给的,又是第一天就急吼吼地行勾引之事,自然让世子不快了。就算是好色,又不是色中饿鬼,哪有这样无名无分就生受了的。
最后自然是统一口径,王妃恩德,念乔不知羞耻。
许是念乔自己受不住,一直昏迷着。大夫只说是要办身后事了。
含章一个人跟着世子忙不过来,于是只能从四喜和水笙中选一个人来帮手。
含章原本选的是四喜的,偏生四喜不乐意。
一来四喜粗枝大叶,在生活起居上定然会出纰漏,二来四喜不识字,在书房虽然清闲,却太过无聊。
四喜宁愿在库房呆着,每日中午带人去大厨房领一院子的饭菜,也不想做些什么秀气活儿。
含章不得已,眼见人情卖不了,只能寻了水笙。
水笙去了书房,其实心中也很忐忑。
她喜欢书,自然愿意去书房,可坏就坏在她识字。摆个识字的丫鬟在书房,这可不犯了大忌。若是丫鬟看懂了那些文书,私自传了出去,可不是死罪。
于是第一天站堂,水笙就选了个靠桌子远远的地方,走上几步就能磨墨,却又看不到世子在写些什么。
就在水笙暗自紧张的时候,陆言骞进来了。
那一瞬间,门透过来的光线被遮了一大半,高大的身影远远和水笙看到的十四岁的人不同。
明亮的光撒在身后,衬得五官的阴影更为犀利诡谲,甚至带着一点阴暗的美丽。然而他生得这样沉稳,又这样俊俏英气。

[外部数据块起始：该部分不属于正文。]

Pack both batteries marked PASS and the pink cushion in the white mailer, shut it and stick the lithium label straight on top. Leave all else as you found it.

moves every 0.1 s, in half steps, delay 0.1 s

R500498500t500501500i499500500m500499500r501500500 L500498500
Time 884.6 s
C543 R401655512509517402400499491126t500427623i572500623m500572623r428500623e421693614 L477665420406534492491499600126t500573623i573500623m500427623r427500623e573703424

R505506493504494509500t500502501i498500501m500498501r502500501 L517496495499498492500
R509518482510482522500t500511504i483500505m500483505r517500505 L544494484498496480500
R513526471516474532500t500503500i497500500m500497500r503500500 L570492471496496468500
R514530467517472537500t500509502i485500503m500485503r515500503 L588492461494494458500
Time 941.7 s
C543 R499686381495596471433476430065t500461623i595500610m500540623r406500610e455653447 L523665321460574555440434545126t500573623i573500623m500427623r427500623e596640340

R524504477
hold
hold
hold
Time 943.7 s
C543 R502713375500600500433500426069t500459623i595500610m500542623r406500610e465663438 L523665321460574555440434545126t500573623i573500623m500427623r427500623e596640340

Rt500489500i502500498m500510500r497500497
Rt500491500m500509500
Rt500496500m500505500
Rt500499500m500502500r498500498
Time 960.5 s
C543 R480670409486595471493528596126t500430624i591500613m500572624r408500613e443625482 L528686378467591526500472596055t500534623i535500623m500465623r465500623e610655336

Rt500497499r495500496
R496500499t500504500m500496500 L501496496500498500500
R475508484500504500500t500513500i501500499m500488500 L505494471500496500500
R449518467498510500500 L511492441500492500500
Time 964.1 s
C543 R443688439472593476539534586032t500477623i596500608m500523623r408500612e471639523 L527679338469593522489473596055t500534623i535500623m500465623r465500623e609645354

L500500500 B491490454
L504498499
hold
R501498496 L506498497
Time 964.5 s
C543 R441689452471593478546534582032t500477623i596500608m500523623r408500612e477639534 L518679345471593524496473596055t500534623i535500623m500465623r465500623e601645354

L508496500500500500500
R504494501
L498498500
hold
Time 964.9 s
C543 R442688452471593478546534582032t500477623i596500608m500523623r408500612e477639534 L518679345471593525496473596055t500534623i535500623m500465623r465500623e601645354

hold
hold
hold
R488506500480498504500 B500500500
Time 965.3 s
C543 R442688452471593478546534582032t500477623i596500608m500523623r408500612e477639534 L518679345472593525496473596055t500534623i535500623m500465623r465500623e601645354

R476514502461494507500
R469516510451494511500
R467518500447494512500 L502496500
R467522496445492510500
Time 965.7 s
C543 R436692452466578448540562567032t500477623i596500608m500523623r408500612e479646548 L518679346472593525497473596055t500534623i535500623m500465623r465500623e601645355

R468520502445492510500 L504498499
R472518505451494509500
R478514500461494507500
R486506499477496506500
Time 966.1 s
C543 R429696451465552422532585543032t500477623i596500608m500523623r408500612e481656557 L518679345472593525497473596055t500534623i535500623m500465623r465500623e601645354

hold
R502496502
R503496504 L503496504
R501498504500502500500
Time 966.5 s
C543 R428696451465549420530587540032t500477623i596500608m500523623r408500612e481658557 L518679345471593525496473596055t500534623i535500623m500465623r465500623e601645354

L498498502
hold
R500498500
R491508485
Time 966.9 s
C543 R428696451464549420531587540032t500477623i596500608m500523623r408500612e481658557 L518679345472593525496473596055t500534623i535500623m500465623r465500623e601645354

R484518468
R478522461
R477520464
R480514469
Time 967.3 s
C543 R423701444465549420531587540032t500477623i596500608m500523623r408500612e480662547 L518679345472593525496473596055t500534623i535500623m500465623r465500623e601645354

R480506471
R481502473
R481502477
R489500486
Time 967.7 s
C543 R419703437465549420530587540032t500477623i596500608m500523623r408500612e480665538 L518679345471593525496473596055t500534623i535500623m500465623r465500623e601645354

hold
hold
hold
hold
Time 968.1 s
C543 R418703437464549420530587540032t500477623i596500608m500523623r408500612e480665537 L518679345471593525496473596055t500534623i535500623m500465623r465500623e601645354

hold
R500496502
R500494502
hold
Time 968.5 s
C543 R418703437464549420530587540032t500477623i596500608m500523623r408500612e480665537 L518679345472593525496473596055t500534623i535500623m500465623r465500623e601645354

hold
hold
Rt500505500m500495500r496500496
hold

像是开在高山上的寒梅,又像是在水中央的睡莲。
唯一不同的是这寒梅带着刺,而这睡莲藏了毒。
越是美丽就越是可怕。
他穿着一身单薄的蚕丝袍子,光泽水润,贵意盎然,眉眼微挑地这么睨了水笙一眼,几乎把她吓软了脚。
那一刻,她不是怕他凶狠,反倒是怕他对自己太失望,比不上含章吧。
“你叫什么?”
“奴唤水笙。”
陆言骞就点了点头,也没说改名的事情,就坐下来看书了。
“你去把孙子兵法给我拿来。”
水笙按着顺序找了找,很快将孙子兵法递了过去。
陆言骞这才抬头看了她一眼,似乎有些严厉的审视。水笙不敢抬头。
“水笙,你是哪里人?”
“奴是富春县的。”水笙顿了顿,收去了那句感恩。世子是什么人物,岂会因一场相救就会信任她。
陆言骞就没再说话。
水笙其间只添了一回茶,多半时候是在发呆。
陆言骞极少写什么东西,磨好的墨都没用,只喝了两口茶水,看了几本天南地北的书。